The unemployment rate has topped 10% for the first time in a
quarter-century. More than one in six adults are unemployed or
underemployed, the most since the Great Depression.
By any measure this is troubling, but the long-term effects of
unemployment are more devastating than most Americans grasp. Economists
warn that high unemployment may persist for years.
Misery, it turns out, doesn't love company. Distressing new research
shows that unemployment fosters social isolation not just for the
unemployed but also for their still-employed neighbors. Moreover, the
negative consequences last much longer than the unemployment itself.

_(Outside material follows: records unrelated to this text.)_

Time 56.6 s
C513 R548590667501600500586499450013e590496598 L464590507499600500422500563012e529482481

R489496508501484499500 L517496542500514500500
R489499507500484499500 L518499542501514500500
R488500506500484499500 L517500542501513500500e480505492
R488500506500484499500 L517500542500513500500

Policymakers have focused on short-term help for the jobless, but they
must address these longer-term community effects, too.
Impact studied
Recent studies confirm the results of research during the Great
Depression— unemployment badly frays a person's ties with his
community, sometimes permanently. After careful analysis of 20 years of
monthly surveys tracking Americans' social and political habits, our
colleague Chaeyoon Lim of the University of Wisconsin has found that
unemployed Americans are significantly less involved in their
communities than their employed demographic twins. The jobless are less
likely to vote, petition, march, write letters to editors, or even
volunteer. They attend fewer meetings and serve less frequently as
leaders in local organizations. Moreover, sociologist Cristobal Young's
research finds that the unemployed spend most of their increased free
time alone.
These negative social consequences outlast the unemployment itself.
Tracking Wisconsin 1957 high school graduates, sociologists Jennie
Brand and Sarah Burgard found that in contrast to comparable classmates
who were never unemployed, graduates who lost jobs, even briefly and
early in their careers, joined community groups less and volunteered considerably less over their entire lives.
And economist Andrew Clark, psychologist Richard Lucas and others found
that, unlike almost any other traumatic life event, joblessness results
in permanently lower levels of life satisfaction, even if the jobless later find jobs.
Equally disturbing, high unemployment rates reduce the social and
civic involvement even of those still employed. Lim has found that
Americans with jobs who live in states with high unemployment are less
civically engaged than workers elsewhere. In fact, most of the civic
decay in hard-hit communities is likely due not to the jobless dropping
out, but to their still-employed neighbors dropping out.
Moreover, beyond civic disengagement, places with higher joblessness
have more pervasive violence and crimes against property. They have
more fragile families with harsher parenting, and higher rates of
mental disorder and psychological distress among both the unemployed
and the employed. These social consequences are a powerful aftershock
to communities already reeling economically.
What might explain the civic withdrawal during recessions? The
jobless shun socializing, shamed that their work was deemed expendable.
Economic depression breeds psychological depression. The unemployed may
feel that their employer has broken an implicit social contract,
deflating any impulse to help others. Where unemployment is high, those
still hanging onto their jobs might work harder for fear of further
layoffs, thus crowding out time for civic engagement. Above all, in
afflicted communities, the contagion of psychic depression and social
isolation spreads more rapidly than joblessness itself.
What to do?
The lasting social consequences of unemployment demand remedy. President Obama has extended individual unemployment benefits.These
new findings call for special aid to communities with high and
persistent unemployment. Government and business should ensure that
unemployment is a last cost-cutting move, not the first.
Millions of employed Americans are silently thankful that the sword
of Damocles has not yet fallen on them. Meanwhile, they and their
leaders overlook the fact that unemployment is causing long-run social
disintegration in their communities. Albert Camus was right: “Without work, all life goes rotten.”
Thomas H. Sander is executive director of the Saguaro Seminar: Civic Engagement in America, at Harvard Kennedy School. Robert
D. Putnam is Peter & Isabel Malkin Professor of Public Policy at
Harvard Kennedy School and co-author of the forthcoming American Grace: The Changing Role of Religion in America.